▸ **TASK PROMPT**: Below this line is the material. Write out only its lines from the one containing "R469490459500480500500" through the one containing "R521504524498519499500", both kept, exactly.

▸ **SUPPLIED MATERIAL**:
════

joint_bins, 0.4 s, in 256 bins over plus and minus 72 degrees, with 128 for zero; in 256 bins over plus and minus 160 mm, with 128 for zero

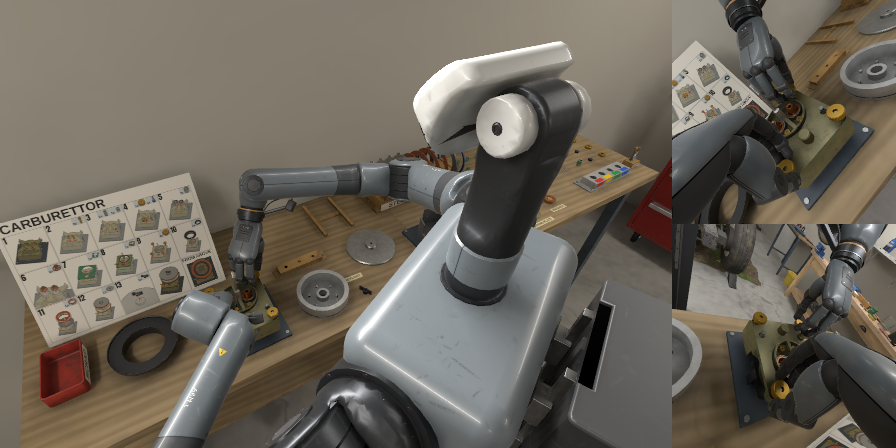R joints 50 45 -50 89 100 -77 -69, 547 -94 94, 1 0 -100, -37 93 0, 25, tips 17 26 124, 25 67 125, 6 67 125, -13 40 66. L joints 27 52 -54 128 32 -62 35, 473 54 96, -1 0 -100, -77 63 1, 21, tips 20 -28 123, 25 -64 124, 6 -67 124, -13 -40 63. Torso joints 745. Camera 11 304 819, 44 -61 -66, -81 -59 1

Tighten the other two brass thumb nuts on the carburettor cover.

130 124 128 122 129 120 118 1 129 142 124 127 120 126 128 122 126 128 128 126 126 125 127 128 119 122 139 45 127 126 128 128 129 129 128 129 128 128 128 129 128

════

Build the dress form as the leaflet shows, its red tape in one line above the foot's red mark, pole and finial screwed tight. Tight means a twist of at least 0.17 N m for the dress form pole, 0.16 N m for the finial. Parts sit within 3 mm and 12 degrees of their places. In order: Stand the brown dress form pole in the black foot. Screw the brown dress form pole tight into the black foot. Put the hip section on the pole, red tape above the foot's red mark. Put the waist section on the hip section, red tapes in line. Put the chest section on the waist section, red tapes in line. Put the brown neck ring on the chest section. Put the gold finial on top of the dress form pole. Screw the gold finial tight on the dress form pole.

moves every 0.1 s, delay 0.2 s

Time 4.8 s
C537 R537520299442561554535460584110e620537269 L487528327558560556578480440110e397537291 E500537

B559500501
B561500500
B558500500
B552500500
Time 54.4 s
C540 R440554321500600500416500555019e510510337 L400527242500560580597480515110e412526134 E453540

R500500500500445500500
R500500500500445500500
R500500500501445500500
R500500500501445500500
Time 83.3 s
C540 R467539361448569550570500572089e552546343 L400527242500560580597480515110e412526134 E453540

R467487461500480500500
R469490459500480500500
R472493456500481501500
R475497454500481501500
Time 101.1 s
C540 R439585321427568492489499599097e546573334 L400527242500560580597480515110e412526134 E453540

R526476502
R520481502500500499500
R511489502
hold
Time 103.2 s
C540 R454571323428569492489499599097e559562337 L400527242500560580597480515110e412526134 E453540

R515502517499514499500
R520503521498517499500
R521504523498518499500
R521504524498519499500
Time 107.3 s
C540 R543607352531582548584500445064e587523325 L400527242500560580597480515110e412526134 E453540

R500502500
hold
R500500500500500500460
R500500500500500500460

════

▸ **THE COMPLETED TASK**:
R469490459500480500500
R472493456500481501500
R475497454500481501500
Time 101.1 s
C540 R439585321427568492489499599097e546573334 L400527242500560580597480515110e412526134 E453540

R526476502
R520481502500500499500
R511489502
hold
Time 103.2 s
C540 R454571323428569492489499599097e559562337 L400527242500560580597480515110e412526134 E453540

R515502517499514499500
R520503521498517499500
R521504523498518499500
R521504524498519499500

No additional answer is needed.